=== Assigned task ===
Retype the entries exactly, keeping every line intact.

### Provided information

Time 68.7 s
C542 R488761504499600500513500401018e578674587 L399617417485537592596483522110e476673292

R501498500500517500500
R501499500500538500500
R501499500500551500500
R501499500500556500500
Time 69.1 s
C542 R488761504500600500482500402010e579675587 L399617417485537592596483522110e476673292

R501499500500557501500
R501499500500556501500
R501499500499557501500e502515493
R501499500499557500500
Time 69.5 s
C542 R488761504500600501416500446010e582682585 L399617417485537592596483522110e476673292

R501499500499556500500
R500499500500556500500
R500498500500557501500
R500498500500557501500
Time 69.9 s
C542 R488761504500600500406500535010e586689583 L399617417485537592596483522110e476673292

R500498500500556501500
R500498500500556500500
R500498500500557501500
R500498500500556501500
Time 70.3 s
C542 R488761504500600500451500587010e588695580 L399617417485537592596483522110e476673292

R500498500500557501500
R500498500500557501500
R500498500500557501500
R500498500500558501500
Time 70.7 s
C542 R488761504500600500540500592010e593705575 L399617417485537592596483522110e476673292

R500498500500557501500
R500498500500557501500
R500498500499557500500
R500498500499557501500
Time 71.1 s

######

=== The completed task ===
Time 68.7 s
C542 R488761504499600500513500401018e578674587 L399617417485537592596483522110e476673292

R501498500500517500500
R501499500500538500500
R501499500500551500500
R501499500500556500500
Time 69.1 s
C542 R488761504500600500482500402010e579675587 L399617417485537592596483522110e476673292

R501499500500557501500
R501499500500556501500
R501499500499557501500e502515493
R501499500499557500500
Time 69.5 s
C542 R488761504500600501416500446010e582682585 L399617417485537592596483522110e476673292

R501499500499556500500
R500499500500556500500
R500498500500557501500
R500498500500557501500
Time 69.9 s
C542 R488761504500600500406500535010e586689583 L399617417485537592596483522110e476673292

R500498500500556501500
R500498500500556500500
R500498500500557501500
R500498500500556501500
Time 70.3 s
C542 R488761504500600500451500587010e588695580 L399617417485537592596483522110e476673292

R500498500500557501500
R500498500500557501500
R500498500500557501500
R500498500500558501500
Time 70.7 s
C542 R488761504500600500540500592010e593705575 L399617417485537592596483522110e476673292

R500498500500557501500
R500498500500557501500
R500498500499557500500
R500498500499557501500
Time 71.1 s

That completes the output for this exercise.